My second graduate consortium submission, Improving Error Notification Comprehension in IDEs by Supporting Developer Self-Explanations, has been accepted to the IEEE Symposium on Visual Languages and Human-Centric Computing (VL/HCC) in Atlanta, Georgia. The abstract of the paper follows:

Despite the advanced static analysis techniques available to compilers, error notifications as presented by modern IDEs remain perplexing for developers to resolve. My thesis postulates that tools fail to adequately support self-explanation, a core metacognitive process necessary to comprehend notifications. The contribution of my work will bridge the gap between the presentation of tools and interpretation by developers by enabling IDEs to present the information they compute in a way that supports developer self-explanation.

You can compare this submission with my prior VL/HCC Graduate Consortium.

Fuse: A Reproducible, Extendable, Internet-scale Corpus of Spreadsheets

Fuse Distribution

Our paper, Fuse: A Reproducible, Extendable, Internet-scale Corpus of Spreadsheets, has been accepted to the 12th Working Conference on Mining Software Repositories.

Fuse is obtained by filtering through 1.9 petabytes of raw data from Common Crawl, using Amazon Web Services. See our Fuse Spreadsheet Corpus project page for details on obtaining the spreadsheets and using the spreadsheet metadata.

The abstract of the paper follows:

Spreadsheets are perhaps the most ubiquitous form of end-user programming software. This paper describes a corpus, called Fuse, containing 2,127,284 URLs that return spreadsheets (and their HTTP server responses), and 249,376 unique spreadsheets, contained within a public web archive of over 26.83 billion pages. Obtained using nearly 60,000 hours of computation, the resulting corpus exhibits several useful properties over prior spreadsheet corpora, including reproducibility and extendability. Our corpus is unencumbered by any license agreements, available to all, and intended for wide usage by end-user software engineering researchers. In this paper, we detail the data and the spreadsheet extraction process, describe the data schema, and discuss the trade-offs of Fuse with other corpora.

Microsoft Research Internship

Microsoft Research

I’m happy to announce that I’ve accepted an offer to intern at Microsoft Research this summer, from June 1 through August 21, in Redmond, Washington. I’ll be working under the direction of Rob DeLine, Principal Researcher and Group Manager of Human Interactions in Programming (HIP).

Human Interactions in Programming HIP works at the intersection of HCI, CSCW, and Software Engineering. The group uses a human-centered approach to develop tools to support software engineers and teams.

Can Social Screencasting Help Developers Learn New Tools?

Screencasting Tool Usages
Our short paper, Can Social Screencasting Help Developers Learn New Tools?, has been accepted to the 8th International Workshop on Cooperative and Human Aspects of Software Engineering (CHASE 2015). The workshop is colocated with ICSE, and will be hosted in Florence, Italy.

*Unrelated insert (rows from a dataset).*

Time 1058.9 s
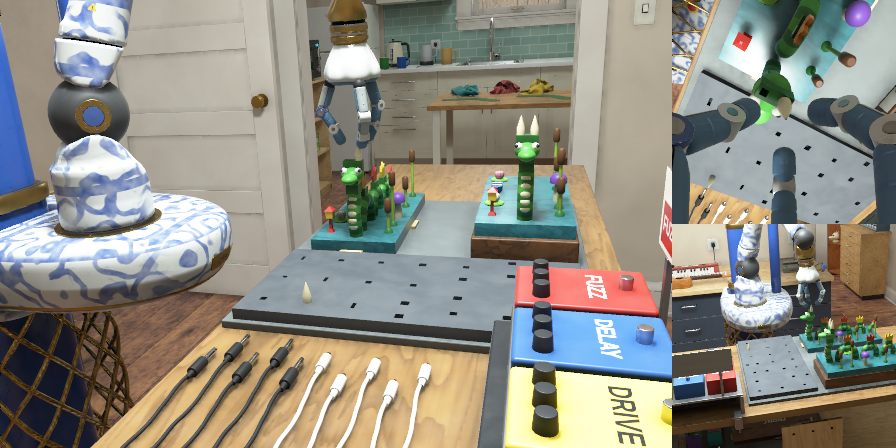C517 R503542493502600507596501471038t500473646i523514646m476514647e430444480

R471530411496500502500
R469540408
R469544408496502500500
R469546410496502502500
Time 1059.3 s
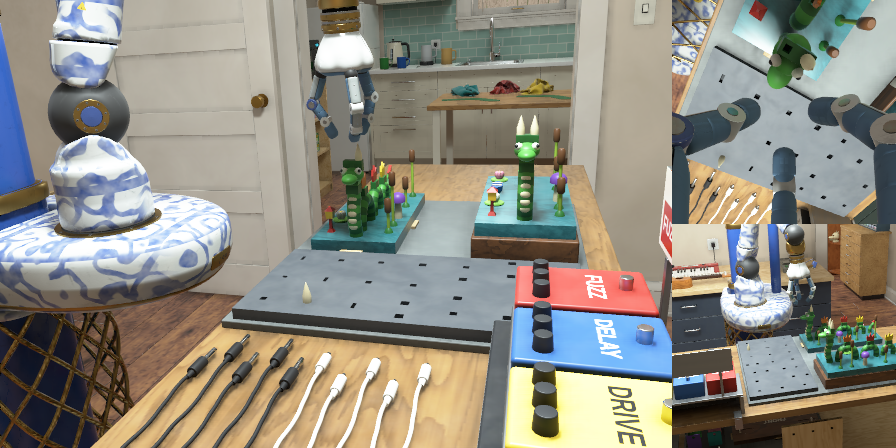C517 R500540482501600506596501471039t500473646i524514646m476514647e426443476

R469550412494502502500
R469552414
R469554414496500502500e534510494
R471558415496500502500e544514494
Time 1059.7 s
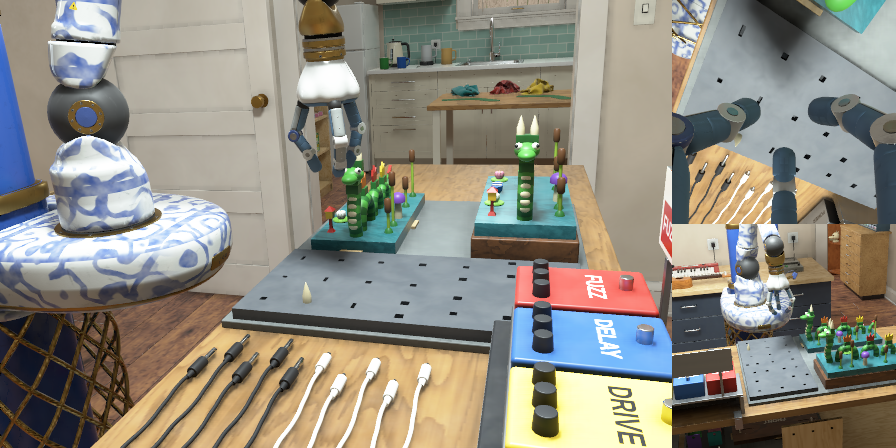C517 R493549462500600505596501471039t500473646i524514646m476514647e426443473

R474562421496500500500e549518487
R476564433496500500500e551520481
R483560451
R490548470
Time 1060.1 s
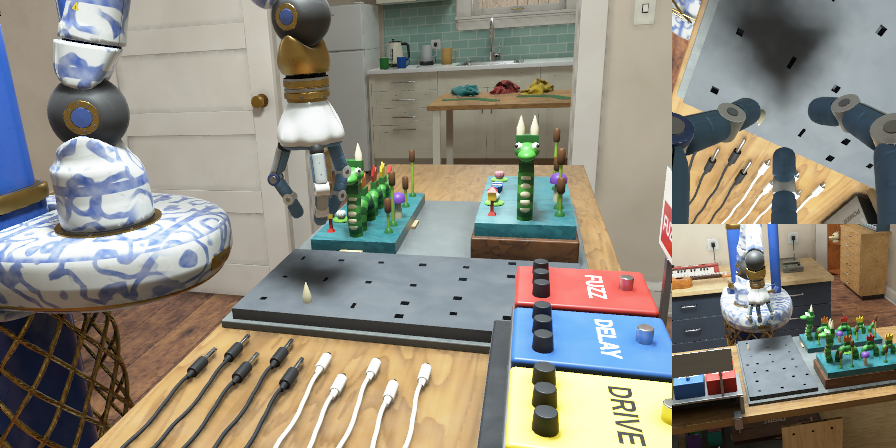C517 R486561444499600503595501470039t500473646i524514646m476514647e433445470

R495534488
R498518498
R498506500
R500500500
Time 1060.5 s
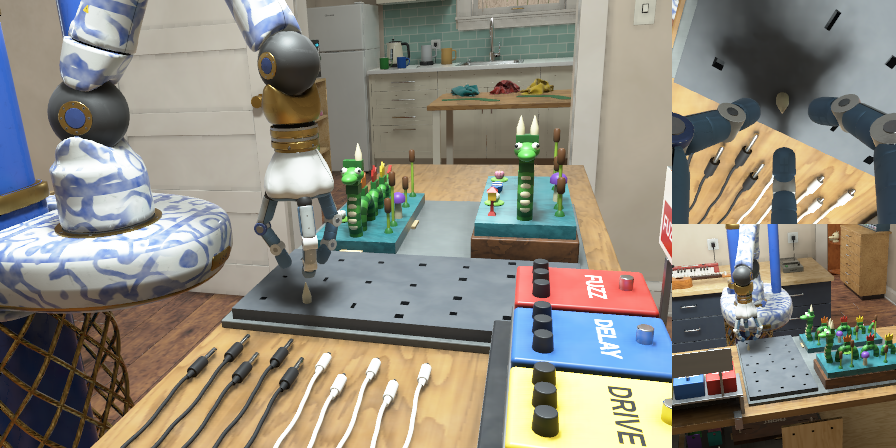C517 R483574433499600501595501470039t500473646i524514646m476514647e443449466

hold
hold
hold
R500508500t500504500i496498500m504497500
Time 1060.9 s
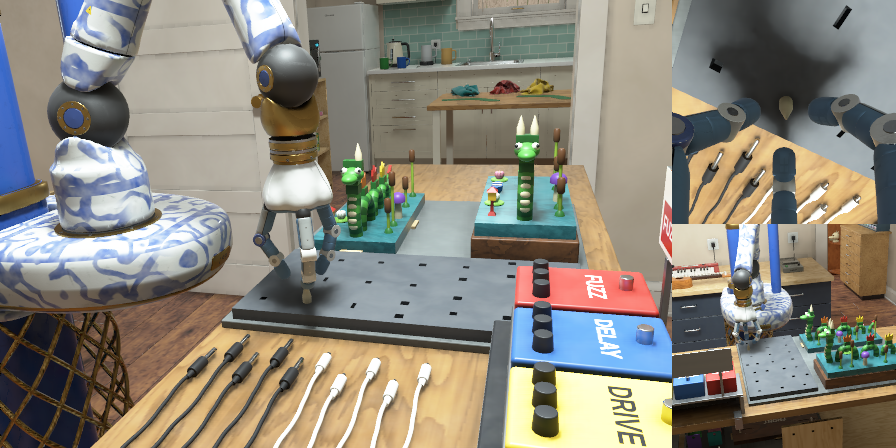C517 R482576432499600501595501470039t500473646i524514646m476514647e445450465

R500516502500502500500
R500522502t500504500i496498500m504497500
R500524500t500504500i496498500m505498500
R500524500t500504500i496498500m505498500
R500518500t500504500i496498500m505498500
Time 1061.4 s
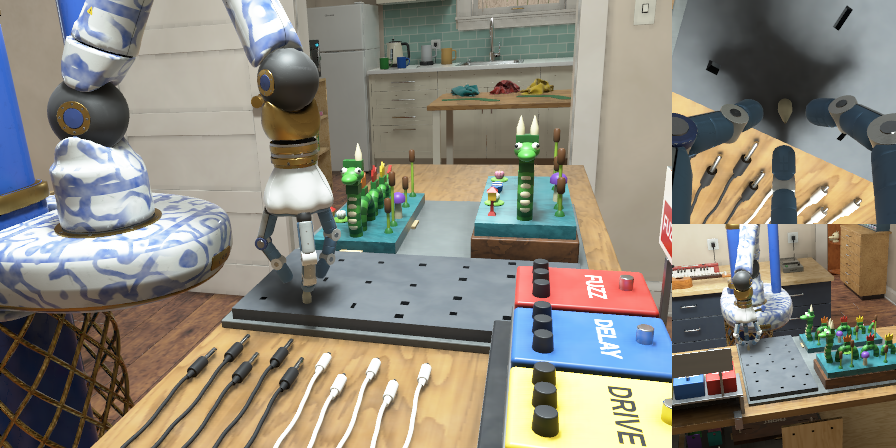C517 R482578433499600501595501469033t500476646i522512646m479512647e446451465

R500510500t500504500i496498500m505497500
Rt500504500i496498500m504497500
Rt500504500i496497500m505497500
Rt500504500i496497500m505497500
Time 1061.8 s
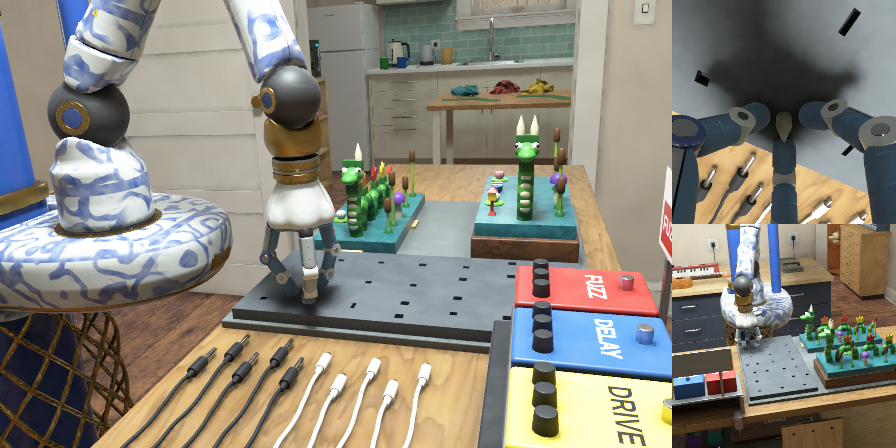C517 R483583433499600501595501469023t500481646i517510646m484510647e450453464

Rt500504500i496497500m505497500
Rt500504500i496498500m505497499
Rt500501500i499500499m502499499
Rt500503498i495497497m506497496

The lead author of the paper is Kubick Lubick. The abstract of the paper follows:

An effective way to learn about software development tools is by
directly observing peers’ workflows. However, these tool knowledge transfer events happen infrequently because developers must be both colocated and available. We explore an online social screencasting system that removes the dependencies of colocation and availability while maintaining the beneficial tool knowledge transfer of peer observation. Our results from a formative study indicate these online observations happen more frequently than in-person observations, but their effects are only temporary. We conclude that while peer observation facilitates online knowledge transfer, it is not the only component — other social factors may be involved.